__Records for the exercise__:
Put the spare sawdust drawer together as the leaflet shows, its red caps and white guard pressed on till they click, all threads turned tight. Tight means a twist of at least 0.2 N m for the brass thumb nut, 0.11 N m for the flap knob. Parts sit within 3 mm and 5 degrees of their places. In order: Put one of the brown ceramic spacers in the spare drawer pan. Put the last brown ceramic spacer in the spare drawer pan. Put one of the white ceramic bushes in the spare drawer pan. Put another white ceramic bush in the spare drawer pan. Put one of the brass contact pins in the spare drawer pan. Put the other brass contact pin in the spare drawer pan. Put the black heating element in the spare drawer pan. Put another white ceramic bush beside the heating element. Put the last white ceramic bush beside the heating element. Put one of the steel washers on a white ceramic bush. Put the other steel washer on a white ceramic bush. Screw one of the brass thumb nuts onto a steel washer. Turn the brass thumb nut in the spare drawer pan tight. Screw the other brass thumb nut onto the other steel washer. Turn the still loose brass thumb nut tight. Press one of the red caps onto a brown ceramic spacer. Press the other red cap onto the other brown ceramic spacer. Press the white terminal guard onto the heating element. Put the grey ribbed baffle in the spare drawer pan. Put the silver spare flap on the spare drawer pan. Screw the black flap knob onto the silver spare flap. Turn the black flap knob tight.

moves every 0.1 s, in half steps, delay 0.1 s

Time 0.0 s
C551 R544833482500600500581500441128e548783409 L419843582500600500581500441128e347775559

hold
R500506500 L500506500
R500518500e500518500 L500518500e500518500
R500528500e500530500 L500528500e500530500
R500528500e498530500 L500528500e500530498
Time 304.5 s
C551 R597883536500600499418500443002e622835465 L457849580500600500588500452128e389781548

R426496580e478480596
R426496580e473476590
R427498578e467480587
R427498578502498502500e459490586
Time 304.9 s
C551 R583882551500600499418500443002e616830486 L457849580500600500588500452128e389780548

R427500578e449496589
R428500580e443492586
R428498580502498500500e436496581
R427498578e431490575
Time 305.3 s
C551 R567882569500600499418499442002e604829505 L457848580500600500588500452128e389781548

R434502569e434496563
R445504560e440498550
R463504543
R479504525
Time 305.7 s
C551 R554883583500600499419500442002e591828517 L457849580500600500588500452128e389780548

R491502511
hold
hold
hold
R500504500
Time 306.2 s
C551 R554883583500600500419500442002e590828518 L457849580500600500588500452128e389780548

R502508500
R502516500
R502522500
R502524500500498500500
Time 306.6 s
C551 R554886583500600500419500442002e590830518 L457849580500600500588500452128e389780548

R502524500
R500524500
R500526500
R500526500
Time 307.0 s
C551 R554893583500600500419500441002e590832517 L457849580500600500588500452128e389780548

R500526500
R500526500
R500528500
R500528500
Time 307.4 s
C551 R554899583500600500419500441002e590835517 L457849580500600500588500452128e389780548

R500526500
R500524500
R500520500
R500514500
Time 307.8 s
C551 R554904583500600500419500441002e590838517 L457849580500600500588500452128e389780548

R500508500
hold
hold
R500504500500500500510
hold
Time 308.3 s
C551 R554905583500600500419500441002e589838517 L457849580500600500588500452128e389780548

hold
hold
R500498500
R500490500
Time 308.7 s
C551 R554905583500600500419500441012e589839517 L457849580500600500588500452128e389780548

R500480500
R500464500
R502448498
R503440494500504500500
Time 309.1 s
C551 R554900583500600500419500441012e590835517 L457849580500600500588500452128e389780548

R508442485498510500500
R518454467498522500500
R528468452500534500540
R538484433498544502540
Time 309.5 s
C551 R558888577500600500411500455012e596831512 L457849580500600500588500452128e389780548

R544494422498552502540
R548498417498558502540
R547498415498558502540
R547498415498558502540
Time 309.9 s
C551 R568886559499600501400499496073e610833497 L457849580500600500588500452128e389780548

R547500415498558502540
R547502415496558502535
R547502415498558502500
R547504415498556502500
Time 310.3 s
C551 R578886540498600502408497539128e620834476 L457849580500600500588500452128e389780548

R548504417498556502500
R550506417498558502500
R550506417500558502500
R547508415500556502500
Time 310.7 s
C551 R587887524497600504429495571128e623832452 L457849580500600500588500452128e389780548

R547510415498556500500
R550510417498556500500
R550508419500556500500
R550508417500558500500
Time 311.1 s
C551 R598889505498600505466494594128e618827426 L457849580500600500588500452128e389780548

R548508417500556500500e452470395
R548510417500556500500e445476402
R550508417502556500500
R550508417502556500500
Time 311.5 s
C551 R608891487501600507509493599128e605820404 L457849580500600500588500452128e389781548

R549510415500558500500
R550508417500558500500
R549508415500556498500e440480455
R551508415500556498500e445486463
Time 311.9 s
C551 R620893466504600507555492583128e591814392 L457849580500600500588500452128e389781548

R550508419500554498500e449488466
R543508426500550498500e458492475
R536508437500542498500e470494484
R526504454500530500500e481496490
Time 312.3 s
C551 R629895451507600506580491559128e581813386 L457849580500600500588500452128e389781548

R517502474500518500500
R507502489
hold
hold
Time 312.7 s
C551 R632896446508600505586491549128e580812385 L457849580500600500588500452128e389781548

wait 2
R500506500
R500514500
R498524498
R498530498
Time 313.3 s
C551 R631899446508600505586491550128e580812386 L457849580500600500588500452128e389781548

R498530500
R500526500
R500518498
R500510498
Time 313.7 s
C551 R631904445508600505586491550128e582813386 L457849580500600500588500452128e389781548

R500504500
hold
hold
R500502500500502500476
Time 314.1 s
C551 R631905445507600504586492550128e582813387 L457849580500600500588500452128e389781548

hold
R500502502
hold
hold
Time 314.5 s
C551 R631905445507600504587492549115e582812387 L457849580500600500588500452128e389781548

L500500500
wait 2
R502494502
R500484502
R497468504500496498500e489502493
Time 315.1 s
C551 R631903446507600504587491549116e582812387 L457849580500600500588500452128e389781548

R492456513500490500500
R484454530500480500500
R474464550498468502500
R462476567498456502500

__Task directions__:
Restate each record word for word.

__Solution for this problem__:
Put the spare sawdust drawer together as the leaflet shows, its red caps and white guard pressed on till they click, all threads turned tight. Tight means a twist of at least 0.2 N m for the brass thumb nut, 0.11 N m for the flap knob. Parts sit within 3 mm and 5 degrees of their places. In order: Put one of the brown ceramic spacers in the spare drawer pan. Put the last brown ceramic spacer in the spare drawer pan. Put one of the white ceramic bushes in the spare drawer pan. Put another white ceramic bush in the spare drawer pan. Put one of the brass contact pins in the spare drawer pan. Put the other brass contact pin in the spare drawer pan. Put the black heating element in the spare drawer pan. Put another white ceramic bush beside the heating element. Put the last white ceramic bush beside the heating element. Put one of the steel washers on a white ceramic bush. Put the other steel washer on a white ceramic bush. Screw one of the brass thumb nuts onto a steel washer. Turn the brass thumb nut in the spare drawer pan tight. Screw the other brass thumb nut onto the other steel washer. Turn the still loose brass thumb nut tight. Press one of the red caps onto a brown ceramic spacer. Press the other red cap onto the other brown ceramic spacer. Press the white terminal guard onto the heating element. Put the grey ribbed baffle in the spare drawer pan. Put the silver spare flap on the spare drawer pan. Screw the black flap knob onto the silver spare flap. Turn the black flap knob tight.

moves every 0.1 s, in half steps, delay 0.1 s

Time 0.0 s
C551 R544833482500600500581500441128e548783409 L419843582500600500581500441128e347775559

hold
R500506500 L500506500
R500518500e500518500 L500518500e500518500
R500528500e500530500 L500528500e500530500
R500528500e498530500 L500528500e500530498
Time 304.5 s
C551 R597883536500600499418500443002e622835465 L457849580500600500588500452128e389781548

R426496580e478480596
R426496580e473476590
R427498578e467480587
R427498578502498502500e459490586
Time 304.9 s
C551 R583882551500600499418500443002e616830486 L457849580500600500588500452128e389780548

R427500578e449496589
R428500580e443492586
R428498580502498500500e436496581
R427498578e431490575
Time 305.3 s
C551 R567882569500600499418499442002e604829505 L457848580500600500588500452128e389781548

R434502569e434496563
R445504560e440498550
R463504543
R479504525
Time 305.7 s
C551 R554883583500600499419500442002e591828517 L457849580500600500588500452128e389780548

R491502511
hold
hold
hold
R500504500
Time 306.2 s
C551 R554883583500600500419500442002e590828518 L457849580500600500588500452128e389780548

R502508500
R502516500
R502522500
R502524500500498500500
Time 306.6 s
C551 R554886583500600500419500442002e590830518 L457849580500600500588500452128e389780548

R502524500
R500524500
R500526500
R500526500
Time 307.0 s
C551 R554893583500600500419500441002e590832517 L457849580500600500588500452128e389780548

R500526500
R500526500
R500528500
R500528500
Time 307.4 s
C551 R554899583500600500419500441002e590835517 L457849580500600500588500452128e389780548

R500526500
R500524500
R500520500
R500514500
Time 307.8 s
C551 R554904583500600500419500441002e590838517 L457849580500600500588500452128e389780548

R500508500
hold
hold
R500504500500500500510
hold
Time 308.3 s
C551 R554905583500600500419500441002e589838517 L457849580500600500588500452128e389780548

hold
hold
R500498500
R500490500
Time 308.7 s
C551 R554905583500600500419500441012e589839517 L457849580500600500588500452128e389780548

R500480500
R500464500
R502448498
R503440494500504500500
Time 309.1 s
C551 R554900583500600500419500441012e590835517 L457849580500600500588500452128e389780548

R508442485498510500500
R518454467498522500500
R528468452500534500540
R538484433498544502540
Time 309.5 s
C551 R558888577500600500411500455012e596831512 L457849580500600500588500452128e389780548

R544494422498552502540
R548498417498558502540
R547498415498558502540
R547498415498558502540
Time 309.9 s
C551 R568886559499600501400499496073e610833497 L457849580500600500588500452128e389780548

R547500415498558502540
R547502415496558502535
R547502415498558502500
R547504415498556502500
Time 310.3 s
C551 R578886540498600502408497539128e620834476 L457849580500600500588500452128e389780548

R548504417498556502500
R550506417498558502500
R550506417500558502500
R547508415500556502500
Time 310.7 s
C551 R587887524497600504429495571128e623832452 L457849580500600500588500452128e389780548

R547510415498556500500
R550510417498556500500
R550508419500556500500
R550508417500558500500
Time 311.1 s
C551 R598889505498600505466494594128e618827426 L457849580500600500588500452128e389780548

R548508417500556500500e452470395
R548510417500556500500e445476402
R550508417502556500500
R550508417502556500500
Time 311.5 s
C551 R608891487501600507509493599128e605820404 L457849580500600500588500452128e389781548

R549510415500558500500
R550508417500558500500
R549508415500556498500e440480455
R551508415500556498500e445486463
Time 311.9 s
C551 R620893466504600507555492583128e591814392 L457849580500600500588500452128e389781548

R550508419500554498500e449488466
R543508426500550498500e458492475
R536508437500542498500e470494484
R526504454500530500500e481496490
Time 312.3 s
C551 R629895451507600506580491559128e581813386 L457849580500600500588500452128e389781548

R517502474500518500500
R507502489
hold
hold
Time 312.7 s
C551 R632896446508600505586491549128e580812385 L457849580500600500588500452128e389781548

wait 2
R500506500
R500514500
R498524498
R498530498
Time 313.3 s
C551 R631899446508600505586491550128e580812386 L457849580500600500588500452128e389781548

R498530500
R500526500
R500518498
R500510498
Time 313.7 s
C551 R631904445508600505586491550128e582813386 L457849580500600500588500452128e389781548

R500504500
hold
hold
R500502500500502500476
Time 314.1 s
C551 R631905445507600504586492550128e582813387 L457849580500600500588500452128e389781548

hold
R500502502
hold
hold
Time 314.5 s
C551 R631905445507600504587492549115e582812387 L457849580500600500588500452128e389781548

L500500500
wait 2
R502494502
R500484502
R497468504500496498500e489502493
Time 315.1 s
C551 R631903446507600504587491549116e582812387 L457849580500600500588500452128e389781548

R492456513500490500500
R484454530500480500500
R474464550498468502500
R462476567498456502500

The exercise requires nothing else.